Thus in no mere partisan or ecclesiastical spirit we are invited in the Psalms to express our love of the Catholic Church. On Whit Sunday, the Church's birthday, we take up the ancient strain of affection:

The hill of Sion is a fair place, and the joy of the whole earth.

We gaze with awe upon her jewelled foundations and her jasper walls; we wander with delight in her spacious golden streets:

Walk about Sion, and go round about her:
And tell the towers thereof.
Mark well her bulwarks, set up her houses:[[7]]
That ye may tell them that come after.
For this God is our God for ever and ever:
He shall be our guide unto death.
(xlviii.)

In another Psalm, the 122nd, one of the pilgrim-psalms recited of old as the faithful drew near to Jerusalem, we contemplate with joy and self-forgetfulness the ideal unity of the Church as the true centre of the earth, and as "the seat of judgment" to which all this world's shams and shadows must come sooner or later for their reformation or their sentence:

O pray for the peace of Jerusalem:
They shall prosper that love thee.
Peace be within thy walls:
And plenteousness within thy palaces.
For my brethren and companions' sakes:
I will wish thee prosperity.
Yea, because of the house of the Lord our God:
I will seek to do thee good.

It is an aspiration that should find an echo in the heart of every faithful son of the Church, especially in such "a day of trouble and of rebuke and blasphemy" as our own.

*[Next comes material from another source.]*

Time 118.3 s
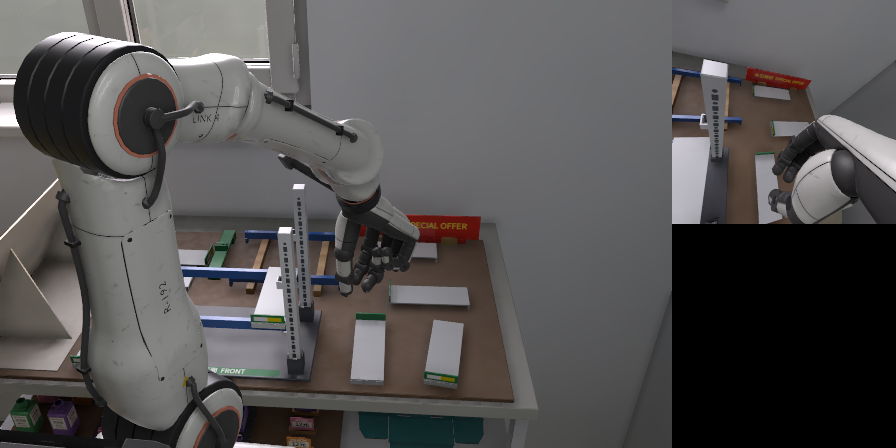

Thus while we recognise in the Psalter the expression, put into our lips by the Holy Spirit, of our own personal struggles and joys and sorrows in the spiritual life, while we remember with awe and gratitude that the Eternal Son of God Himself here speaks and prays and suffers as one of us, we shall find here also the voice of our corporate consciousness, our life and worship as citizens even on earth of that "Jerusalem which is above, which is the mother of us all."

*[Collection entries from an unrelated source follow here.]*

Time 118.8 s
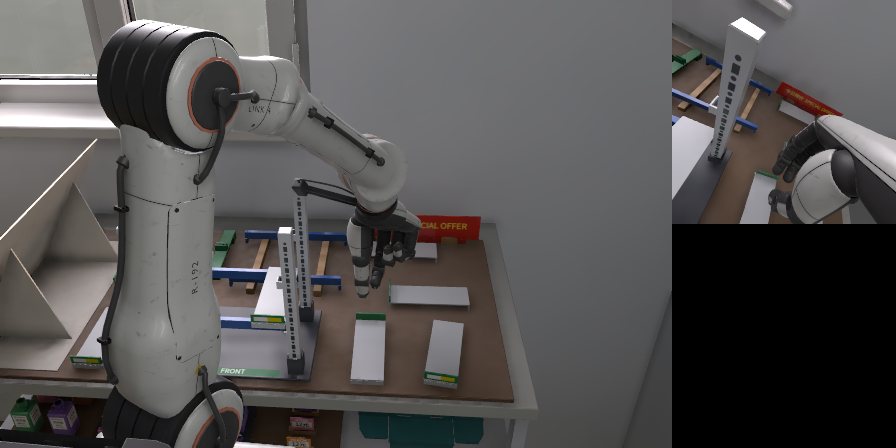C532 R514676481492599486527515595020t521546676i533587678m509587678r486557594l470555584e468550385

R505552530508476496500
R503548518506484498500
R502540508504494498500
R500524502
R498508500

And so as we conclude every Psalm in the Church's service with the Gloria, with that confession of our faith which prophets and kings would fain have known and knew not, let us lift up our hearts and give glory to the Father, Who has revealed to us His Name; glory to the Son, Who has vouchsafed in all things to be made like unto us His brethren; glory to the Holy Ghost, Whose word and power in the Church is undying, Who is still bringing forth from the ancient treasury old things which are ever new.